Eval-Driven Development (EDD)

You’ve probably heard of Test-Driven Development (TDD). Now, I want to propose a new paradigm for developing large language model (LLM)-based applications: Eval-Driven Development (EDD).

What is Eval-Driven Development?

LLM applications tend to follow a fairly predictable lifecycle. It usually starts with excitement—you type in a problem statement, craft a prompt, and suddenly, the model generates results that feel like magic. This early success creates the illusion that LLMs can solve complex problems effortlessly. Your pupils transform into dollar signs. Optimism takes hold, and it’s tempting to believe you’ve built a game-changing product.

Then reality hits.

Once you integrate live data and deploy your system into production, you realize your model is only correct about 60-70% of the time — if you’re lucky. Your mileage may vary — no, WILL vary, wildly. Customers start encountering edge cases where the model fails, their frustration will mount and they’ll run screaming to one of your two-dozen competitors. Now, you’re stuck with a project where success hinges on closing the gap between an acceptable reliability threshold and the system’s current performance.

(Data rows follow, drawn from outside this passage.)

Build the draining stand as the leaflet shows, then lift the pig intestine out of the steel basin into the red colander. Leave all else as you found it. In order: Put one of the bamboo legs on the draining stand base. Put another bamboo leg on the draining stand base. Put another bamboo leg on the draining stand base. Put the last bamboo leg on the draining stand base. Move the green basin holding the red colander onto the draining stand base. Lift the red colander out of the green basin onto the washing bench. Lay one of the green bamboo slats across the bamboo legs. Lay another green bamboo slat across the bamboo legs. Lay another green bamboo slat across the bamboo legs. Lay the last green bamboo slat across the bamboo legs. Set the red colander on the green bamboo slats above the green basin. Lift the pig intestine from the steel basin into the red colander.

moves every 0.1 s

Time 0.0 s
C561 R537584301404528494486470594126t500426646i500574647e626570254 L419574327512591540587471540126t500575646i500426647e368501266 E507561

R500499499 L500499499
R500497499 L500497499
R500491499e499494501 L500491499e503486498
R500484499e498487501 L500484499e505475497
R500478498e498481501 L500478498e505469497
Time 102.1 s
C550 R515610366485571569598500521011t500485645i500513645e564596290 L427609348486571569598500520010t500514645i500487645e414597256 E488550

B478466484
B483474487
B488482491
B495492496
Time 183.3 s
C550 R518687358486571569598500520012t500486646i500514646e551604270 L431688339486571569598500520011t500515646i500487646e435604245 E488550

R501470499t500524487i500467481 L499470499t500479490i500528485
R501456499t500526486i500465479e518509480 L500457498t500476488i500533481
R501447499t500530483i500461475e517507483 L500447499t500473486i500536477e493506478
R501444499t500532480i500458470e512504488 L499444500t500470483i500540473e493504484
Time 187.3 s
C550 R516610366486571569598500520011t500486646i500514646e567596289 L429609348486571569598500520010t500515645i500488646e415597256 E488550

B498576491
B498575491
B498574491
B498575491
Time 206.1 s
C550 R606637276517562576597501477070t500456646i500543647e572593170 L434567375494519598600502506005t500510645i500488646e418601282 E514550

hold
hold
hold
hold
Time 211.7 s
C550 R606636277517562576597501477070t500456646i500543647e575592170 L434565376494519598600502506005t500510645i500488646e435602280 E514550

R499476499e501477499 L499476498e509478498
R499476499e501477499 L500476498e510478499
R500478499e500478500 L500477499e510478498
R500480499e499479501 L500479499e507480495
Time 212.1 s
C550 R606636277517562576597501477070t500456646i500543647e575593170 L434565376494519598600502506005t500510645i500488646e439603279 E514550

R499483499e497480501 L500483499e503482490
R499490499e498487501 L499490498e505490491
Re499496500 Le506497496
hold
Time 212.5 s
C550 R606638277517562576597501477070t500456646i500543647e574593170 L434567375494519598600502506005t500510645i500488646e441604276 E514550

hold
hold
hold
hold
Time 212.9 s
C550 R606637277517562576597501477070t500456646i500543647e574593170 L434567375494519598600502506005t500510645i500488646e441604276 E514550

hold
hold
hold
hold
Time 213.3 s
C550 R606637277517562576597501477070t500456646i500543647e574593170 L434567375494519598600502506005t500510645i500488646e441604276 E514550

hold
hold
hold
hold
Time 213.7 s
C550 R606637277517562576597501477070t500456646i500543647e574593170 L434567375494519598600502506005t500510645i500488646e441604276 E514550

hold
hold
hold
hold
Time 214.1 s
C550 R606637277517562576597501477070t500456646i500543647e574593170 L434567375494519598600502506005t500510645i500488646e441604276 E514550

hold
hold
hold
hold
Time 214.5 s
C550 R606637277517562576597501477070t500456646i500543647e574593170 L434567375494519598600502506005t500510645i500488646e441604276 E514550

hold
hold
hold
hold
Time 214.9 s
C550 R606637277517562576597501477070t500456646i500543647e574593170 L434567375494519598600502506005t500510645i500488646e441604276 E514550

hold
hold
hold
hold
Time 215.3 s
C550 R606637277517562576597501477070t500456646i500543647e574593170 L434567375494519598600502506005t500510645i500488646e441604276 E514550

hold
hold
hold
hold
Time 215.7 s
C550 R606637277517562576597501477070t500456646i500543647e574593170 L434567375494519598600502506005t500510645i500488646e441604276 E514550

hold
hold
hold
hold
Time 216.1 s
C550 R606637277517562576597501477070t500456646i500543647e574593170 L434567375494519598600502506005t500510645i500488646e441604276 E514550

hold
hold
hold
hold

Closing the reliability gap

Closing The Reliability Gap

In traditional software development—Software 1.0—correctness was largely deterministic. We built systems with an expectation of near-perfect reliability. With LLMs, however, anecdotally, we often start much lower. This is an entirely different quality bar, and customers accustomed to deterministic software may not tolerate such inconsistency.

If your application involves generating creative content that undergoes human review, you have more flexibility. But if you’re building an LLM-powered system that needs to operate autonomously or replace traditional software, your competitive advantage comes down to one thing: closing the reliability gap. The best LLM products today succeed not because they use the most powerful models, but because they optimize relentlessly to move from 70% reliability to 99%.

Don’t Succumb to Vibes-Based Development

What I’m going to propose is hard. Like TDD, it requires disciplined effort up front before seeing the fruits of your labor — but like TDD, it will result in a better, more competitive product.

Instead of relying on the vibes of your LLM output, start by:

building a benchmark dataset that you can run across multiple models. Tediously review and catalogue the failure modes.
Understand the variants of your problem spaces that are likely to be the most problematic.
Build a mental model of the guardrails and validation that you’ll need to do to ensure your customers are getting what they need.
Most importantly, develop a point of view of how to measure a successful LLM output, i.e., your eval.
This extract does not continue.